14. Il n’y a, dès lors, pas lieu de procéder à la substitution implicitement demandée et, sans qu’il soit besoin de se prononcer explicitement sur les autres moyens de la requête qui ont été examinés, Mme B est fondée à demander l’annulation des décisions des 24 juin 2020 et 30 juin 2020, dès lors qu’aucun des motifs venant au soutien de ces décisions ne figure au nombre de ceux susceptibles de les fonder légalement.
Sur les conclusions à fin d’injonction sous astreinte :
15. Dès lors qu’un allègement de service est attribué au titre d’une année scolaire et que l’année scolaire au titre de laquelle avait été sollicité l’allègement de service refusé par les décisions en litige est échue, il n’y a pas lieu de faire droit aux conclusions à fin d’injonction de la requête.
Sur les conclusions à fin d’indemnisation sous astreinte :
16. Dès lors qu’il résulte de l’instruction que le recteur de l’académie de Nantes aurait pu prendre la même décision, en se fondant sur un motif pouvant légalement la fonder, la faute qu’a constituée l’édiction de cette décision n’est pas à l’origine des préjudices résultant pour Mme B de cette décision. Il s’ensuit que les conclusions à fin d’indemnisation de la requête doivent être rejetées.

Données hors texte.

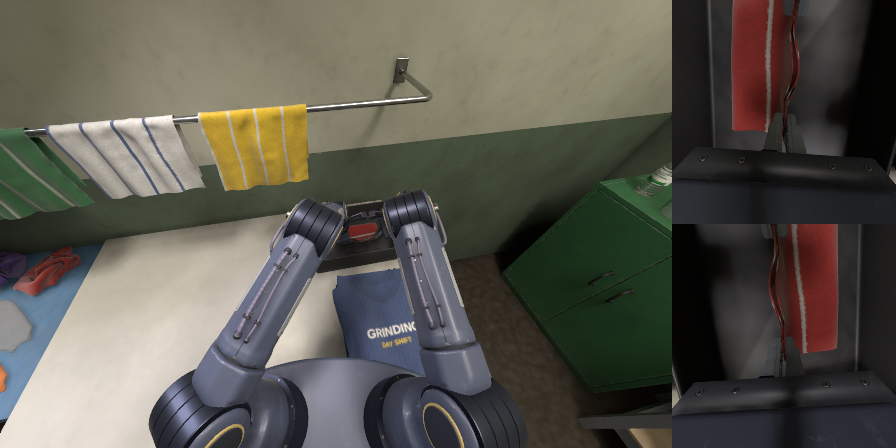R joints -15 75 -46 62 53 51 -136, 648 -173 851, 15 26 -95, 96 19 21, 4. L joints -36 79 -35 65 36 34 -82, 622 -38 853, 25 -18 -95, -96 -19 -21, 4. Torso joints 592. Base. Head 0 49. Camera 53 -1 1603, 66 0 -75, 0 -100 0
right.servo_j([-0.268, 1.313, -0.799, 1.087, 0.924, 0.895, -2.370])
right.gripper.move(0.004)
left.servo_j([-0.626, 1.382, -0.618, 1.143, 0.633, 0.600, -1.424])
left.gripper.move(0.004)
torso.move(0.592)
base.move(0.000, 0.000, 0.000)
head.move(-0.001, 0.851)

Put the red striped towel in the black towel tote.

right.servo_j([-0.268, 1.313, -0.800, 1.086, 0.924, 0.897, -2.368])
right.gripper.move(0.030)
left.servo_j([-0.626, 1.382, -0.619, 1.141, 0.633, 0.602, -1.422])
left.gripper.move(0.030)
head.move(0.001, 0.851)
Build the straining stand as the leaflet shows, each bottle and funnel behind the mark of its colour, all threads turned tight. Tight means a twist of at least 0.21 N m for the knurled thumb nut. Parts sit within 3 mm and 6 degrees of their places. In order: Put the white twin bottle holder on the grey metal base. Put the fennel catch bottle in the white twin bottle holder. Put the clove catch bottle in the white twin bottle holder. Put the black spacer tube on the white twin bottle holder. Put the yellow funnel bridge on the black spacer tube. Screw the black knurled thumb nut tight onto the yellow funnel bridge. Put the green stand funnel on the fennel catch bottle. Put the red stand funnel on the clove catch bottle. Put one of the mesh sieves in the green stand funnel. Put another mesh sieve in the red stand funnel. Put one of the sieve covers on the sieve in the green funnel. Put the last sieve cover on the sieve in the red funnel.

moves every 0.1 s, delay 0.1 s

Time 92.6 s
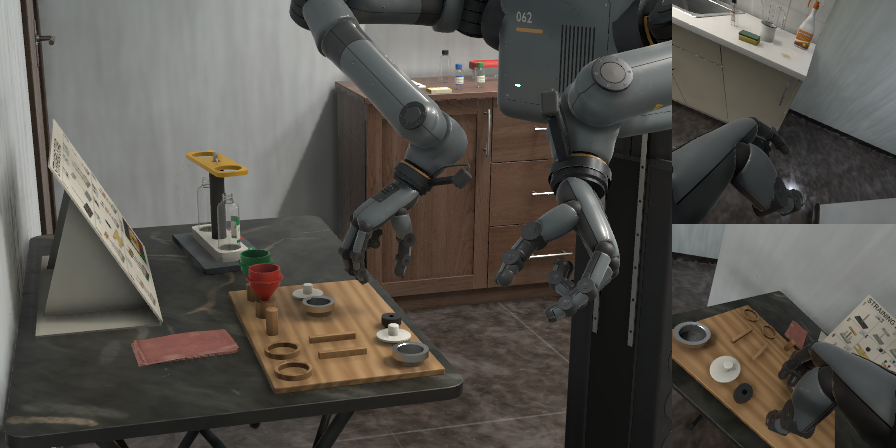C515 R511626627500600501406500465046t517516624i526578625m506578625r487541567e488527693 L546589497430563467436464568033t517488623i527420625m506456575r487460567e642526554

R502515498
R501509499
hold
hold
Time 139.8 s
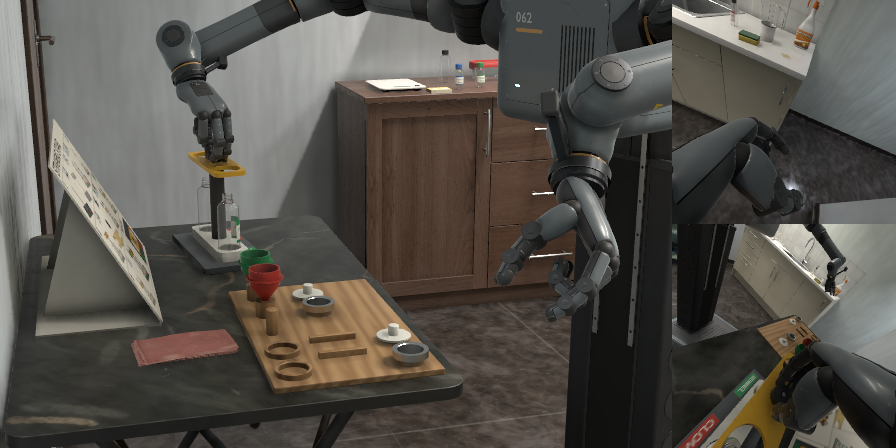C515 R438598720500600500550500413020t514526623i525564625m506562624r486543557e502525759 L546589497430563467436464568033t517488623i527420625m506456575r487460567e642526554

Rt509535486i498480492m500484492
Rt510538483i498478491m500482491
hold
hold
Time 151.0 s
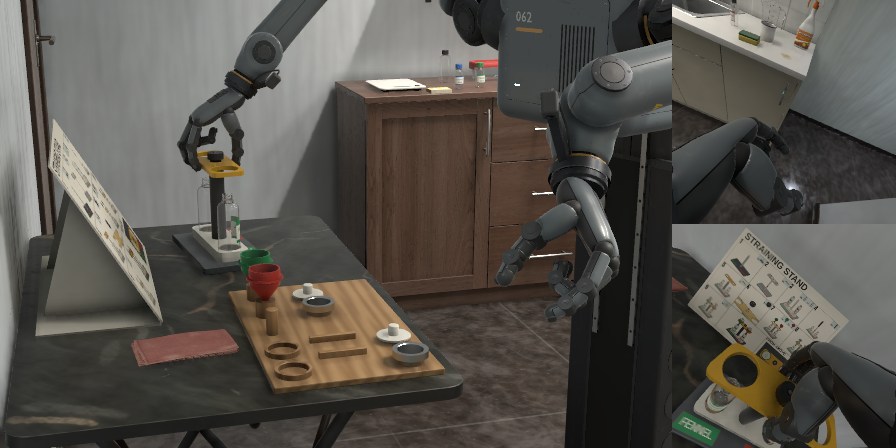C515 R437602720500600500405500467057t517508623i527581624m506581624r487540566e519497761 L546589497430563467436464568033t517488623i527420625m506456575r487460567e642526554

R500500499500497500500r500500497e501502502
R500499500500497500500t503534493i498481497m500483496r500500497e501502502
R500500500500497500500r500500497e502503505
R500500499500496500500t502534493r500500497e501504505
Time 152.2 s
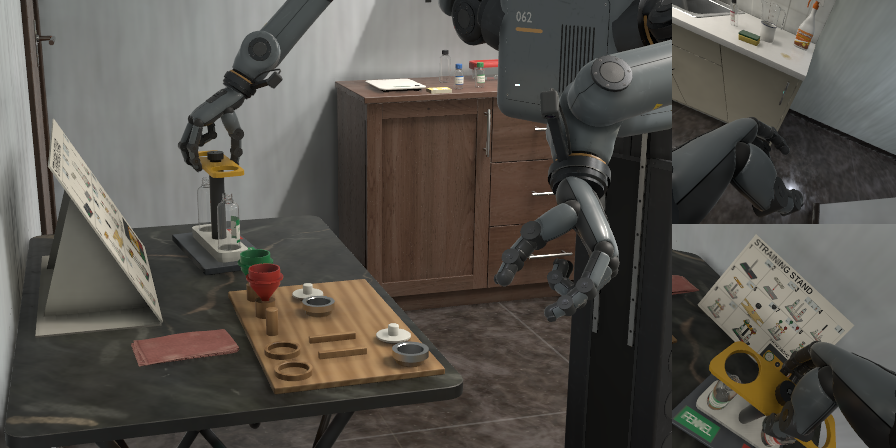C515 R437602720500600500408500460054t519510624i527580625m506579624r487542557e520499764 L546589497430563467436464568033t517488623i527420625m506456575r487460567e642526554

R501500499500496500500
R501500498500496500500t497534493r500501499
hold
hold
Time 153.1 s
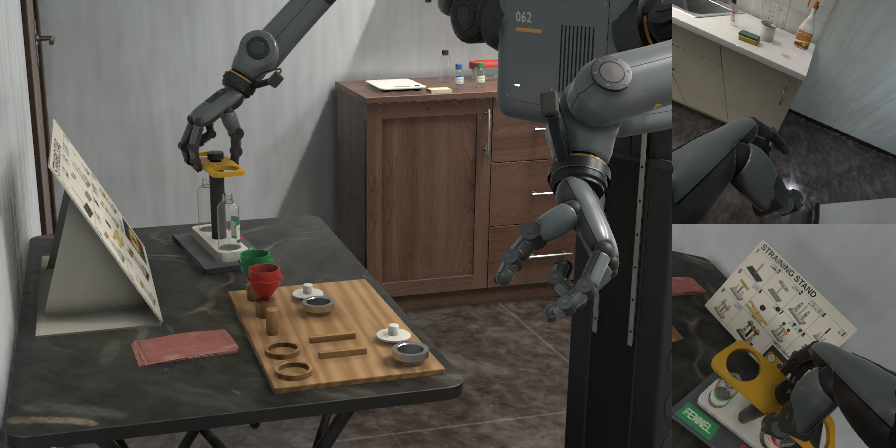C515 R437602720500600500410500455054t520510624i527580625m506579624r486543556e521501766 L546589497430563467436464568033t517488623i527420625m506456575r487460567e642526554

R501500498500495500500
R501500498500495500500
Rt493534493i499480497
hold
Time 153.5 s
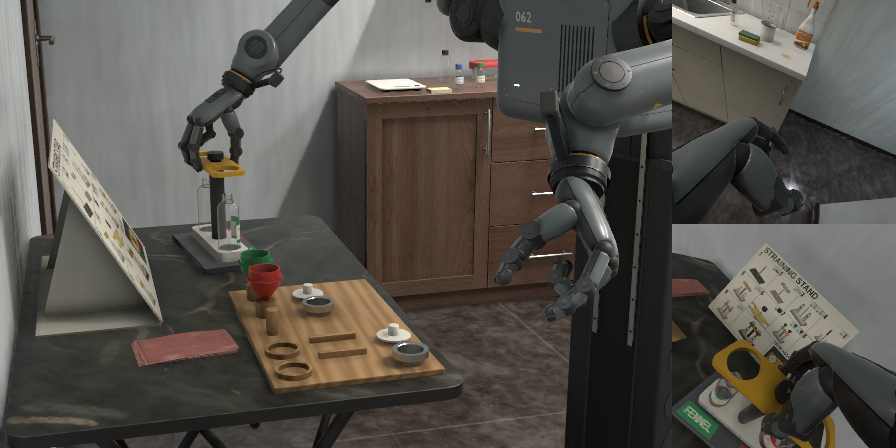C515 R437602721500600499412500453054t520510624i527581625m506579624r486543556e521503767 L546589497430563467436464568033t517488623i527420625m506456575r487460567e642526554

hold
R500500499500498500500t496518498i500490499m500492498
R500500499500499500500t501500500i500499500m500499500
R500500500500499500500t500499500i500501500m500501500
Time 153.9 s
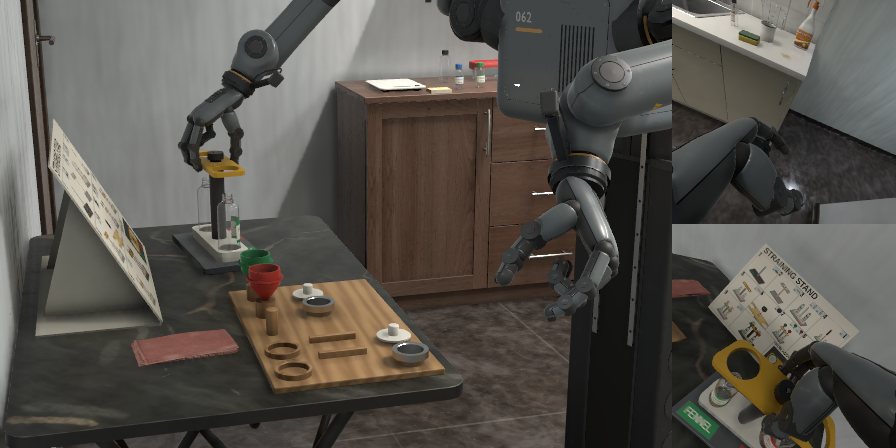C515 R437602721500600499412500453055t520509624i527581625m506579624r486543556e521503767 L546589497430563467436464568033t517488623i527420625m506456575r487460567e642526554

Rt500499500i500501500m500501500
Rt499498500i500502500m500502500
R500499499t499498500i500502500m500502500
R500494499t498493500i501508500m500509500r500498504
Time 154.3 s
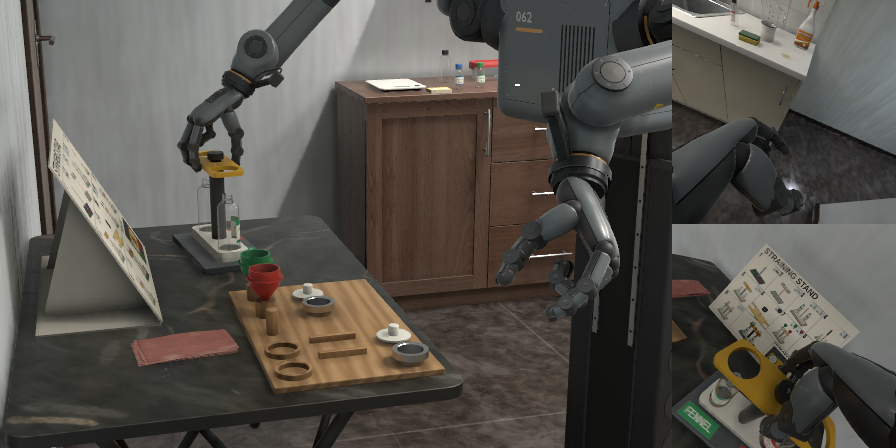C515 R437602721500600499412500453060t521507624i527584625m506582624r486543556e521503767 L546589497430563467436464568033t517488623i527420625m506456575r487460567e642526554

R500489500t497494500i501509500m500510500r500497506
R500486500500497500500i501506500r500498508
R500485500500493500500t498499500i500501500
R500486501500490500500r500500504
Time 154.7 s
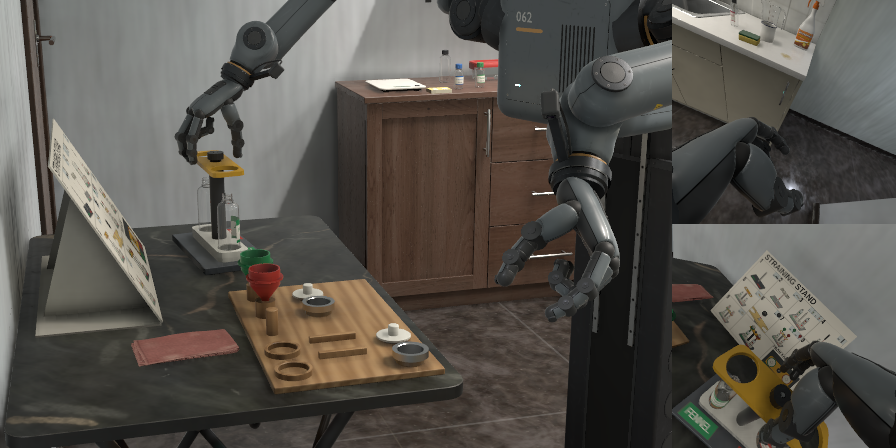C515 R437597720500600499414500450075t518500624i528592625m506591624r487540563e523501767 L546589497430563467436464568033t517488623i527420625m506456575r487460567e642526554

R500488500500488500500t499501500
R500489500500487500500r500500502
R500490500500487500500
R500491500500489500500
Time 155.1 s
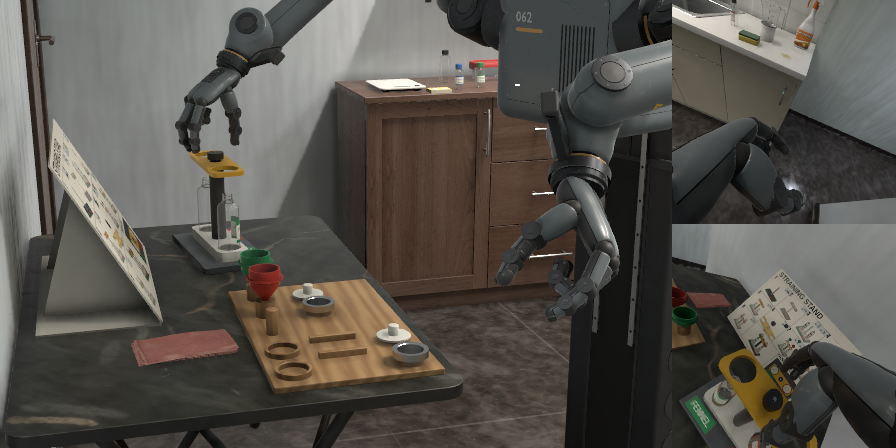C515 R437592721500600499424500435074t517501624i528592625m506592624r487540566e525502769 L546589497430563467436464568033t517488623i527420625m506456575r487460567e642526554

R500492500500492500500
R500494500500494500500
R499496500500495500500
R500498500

Sur les frais liés au litige :
17. Il n’y a pas lieu de mettre à la charge de l’Etat la somme demandée par la requérante au titre des frais exposés et non compris dans les dépens, sur le fondement de l’article L. 761-1 du code de justice administrative, Mme B, qui n’est pas représentée par un avocat, ne justifiant pas avoir exposé de tels frais.
D E C I D E :
Article 1er : Les décisions des 24 juin 2020 et 30 juin 2020 du recteur de l’académie de Nantes sont annulées.
Article 2 : Le surplus des conclusions de la requête de Mme B est rejeté.
Article 3 : Le présent jugement sera notifié à Mme A B et au ministre de l’éducation nationale et de la jeunesse.
Copie en sera adressée à la rectrice de l’académie de Nantes.
Délibéré après l’audience du 12 octobre 2023, à laquelle siégeaient :
Mme Gourmelon, présidente,
Mme Milin, première conseillère,
M. Cordrie, conseiller.
Rendu public par mise à disposition au greffe le 9 novembre 2023.
La rapporteure,
C. MILIN
La présidente,
V. GOURMELON
La greffière,
F. ARLAIS
La République mande et ordonne au ministre de l’éducation nationale et de la jeunesse en ce qui le concerne ou à tous commissaires de justice à ce requis en ce qui concerne les voies de droit commun contre les parties privées, de pourvoir à l’exécution de la présente décision.